Most times, when a venture-backed startup grows up, it provides a profit to its financial backers by selling to a larger company or going public.
Either that or it doesn't grow up at all. It goes bust, and provides zero dollars back to investors.
WhitePages, founded by a Stanford student all the way back in 1997, is an anomaly in startup world.
It's forgoing all those routes. Nearly 20 years old, it's plenty grown up. It's not going bust anytime soon. And it has provided a return for its investors - but not through a sale or an IPO. It's buying shareholders out.

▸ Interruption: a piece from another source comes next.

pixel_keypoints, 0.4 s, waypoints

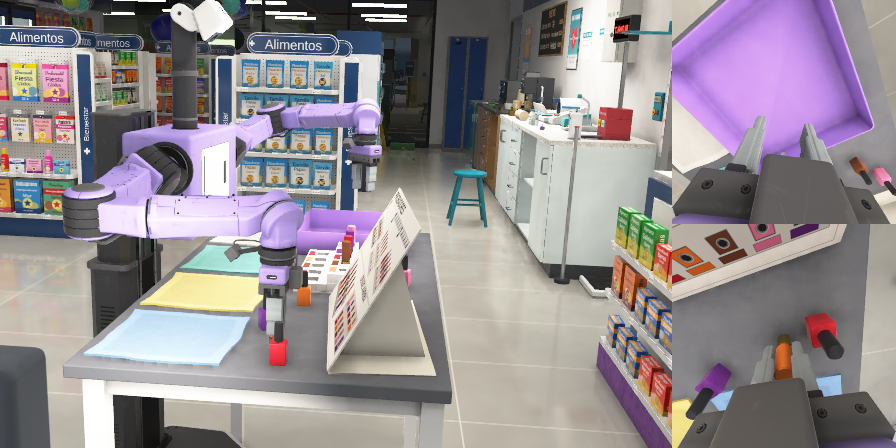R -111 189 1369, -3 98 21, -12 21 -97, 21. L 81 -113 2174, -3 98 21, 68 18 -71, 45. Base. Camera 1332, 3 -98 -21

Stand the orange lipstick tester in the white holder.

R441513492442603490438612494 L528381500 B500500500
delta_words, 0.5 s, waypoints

A couple months ago, WhitePages CEO Alex Algard and CFO Jason Eglit used company profits and some debt to buy all the WhitePages stock owned by outside investors TCV and Providence for $80 million.
TCV and Providence, late stage private equity firms, originally bought their stakes in WhitePages for a combined $45 million in 2005.
WhitePages wouldn't reveal the valuation at which it bought its stock back. It said its current revenue run rate is $60 million, so you can figure the company is worth a couple hundred million. WhitePages is a private company, so there's no way to be sure.
WhitePages has three lines of business. It has its consumer business on WhitePages.com, 411.com and a bunch of other domains. It sells access to its data to third-parties, like ecommerce merchants who need to validate card-not-present transactions. It makes mobile apps, like a popular Caller ID app for Android.
Algard and Eglit gave three reasons for completing the buyback:
- TCV and Providence were in White Pages for seven years. They wanted out.They have their own investors that want a return on their capital.
- Debt is cheap right now, especially compare to equity costs.
- With no outside investors to answer to, WhitePages can now invest its profits however it likes. Right now, it's investing in recruiting talent. It just spent $2.5 million re-doing its office. It's taking all employees on a trip to Vegas in th enext couple months. There's also a plan to spend another $5 million on building mobile apps.
- One added bonus of the transaction is that, because there are no more outside investors with liquidation preferences, employees saw a 10% increase in their equity value overnight.
It's been a wild 16-year journey to this point for CEO Alex Algard. He started WhitePages as a student at Stanford in 1997. After graduating, he decided to get a real job in New York. He went into investment banking for Goldman Sachs. He'd spend 90+ hours a week on his day job, and 3 hours a week working on WhitePages.com. Eventually the income from those three hours surpassed the 90 hours. Algard quit the day job.
He moved to Seattle in 1998, which was then still a startup hub on par with Silicon Valley. In 2005, WhitePages raised $45 million.
Somewhere in there, Algard quit working on WhitePages and focused on another company, CarsDomain, which he'd founded in 1992. He came back to WhitePages in 2007.
From 2008 to 2010, the company struggled. During growth years it had hired poorly, and didn't have the right team in place. Plus lots of its big customers in the online yellow pages space collapsed under pressure form Google.
The last couple years, things got going again.
Now the company has 130 employees. It's using its profits to invest in building the company over the next 15 years.
Someday, Eglit and Algard hope it will go through a traditional startup exit - a big sale or an IPO.
Eglit expects that to happen in the next 3 to 5 years. That's not to say a sale sooner sounds terrible.
"If somebody wants to make us a stupid offer, we'd be happy to take it."